Para ir a entrenar tenía que coger el metro en la tranquila y señorial estación de Lista y bajarme en Lacoma —línea 7—, solo dos paradas antes de llegar a Pitis, una zona marginal asolada por la droga y la miseria. Creo que eso lo supe después, porque en ese momento no recuerdo ser tan consciente de la sensación de peligro. Al menos no de ese tipo de peligro. Yo ya había jugado en otros equipos cercanos y sabía que por allí —Avenida de la Ilustración, Lacoma— había mucho macarrismo: bakalas, plumas Verlac, peinados a cepillo —como con una corona en la cabeza—, joyas, botas Salomon, navajas. Pero no pensaba en poblados, ni en yonquis, ni en camellos desdentados.
El caso es que dio la casualidad de que un conocido del pueblo de mi amigo R. vivía en Lacoma y conocía a varios miembros del equipo. Este chaval era un pieza de mucho cuidado, ataviado con grandes pendientes dorados de aro y siempre dispuesto a sacar la mano a pasear. Yo llegué a ver cómo, en mi barrio, le quitaba un trozo de pizza a un tío joven, alto y pijo, y después le arreaba un bofetón seco y duro, cuyo sonido aún puedo reproducir sin esfuerzo. En este caso, no obstante, no estaba de más contar con su apoyo. Fue él quien anunció mi llegada y dejó en el aire una advertencia: “Tratadlo bien, lo conozco”.

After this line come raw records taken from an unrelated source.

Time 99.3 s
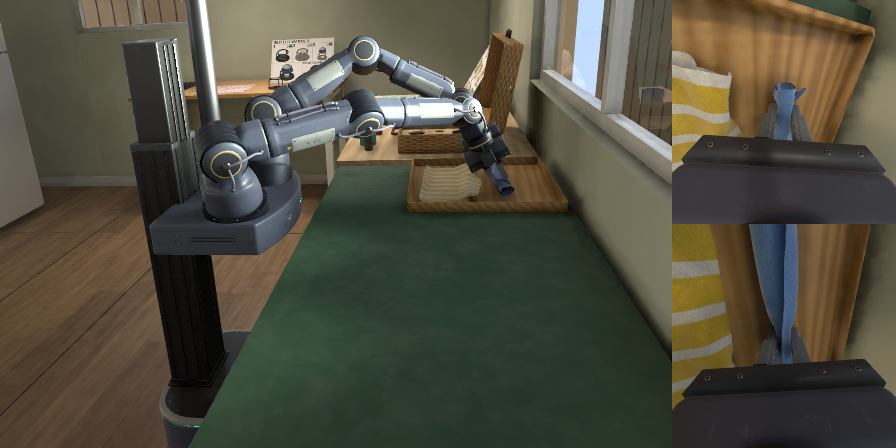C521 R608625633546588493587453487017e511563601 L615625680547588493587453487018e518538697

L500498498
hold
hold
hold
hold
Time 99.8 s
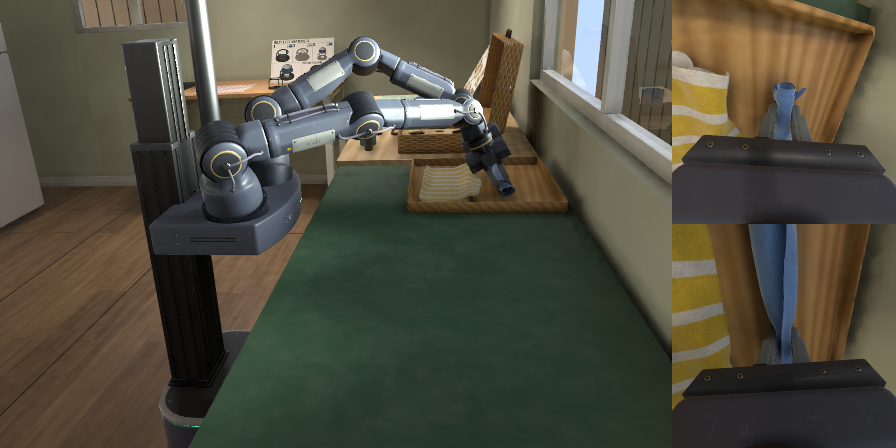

Así, gocé de ciertos privilegios que quizá en el momento no supe apreciar. Por ejemplo, el primer día tuvieron a bien venir a recogerme a la parada de metro para llevarme al campo. La comitiva estaba formada por cuatro chavales con pintas y un extraño hombre al volante, un tipo gris, anodino, demasiado corriente, que luego supe era el segundo entrenador. El coche era una especie de todoterreno viejo y la radio escupía música electrónica a todo volumen. Los ojos de los chicos irradiaban viveza, pero también una inquietud intensa, una necesidad de algo, una urgencia. De eso me acuerdo bien.
Me subí en el coche, cohibido e impresionado, lo reconozco, y me presenté. Llegamos al campo. El vestuario era viejo y herrumbroso. Fuera llovía y el campo —de tierra en esos entonces— seguro que estaría embarrado. Hacía frío, era una noche desapacible. Yo me cambié lo más rápido que pude y me dispuse a salir al campo. Prefería cualquier cosa antes que seguir allí dentro, rodeado de aquellos cafres. “Ummm, parece que el nuevo tiene muchas ganas de entrenar”, dijo con retintín uno de ellos, un chaval corpulento y con coleta. Yo cogí mis guantes, dibujé una sonrisa tensa y salí al campo.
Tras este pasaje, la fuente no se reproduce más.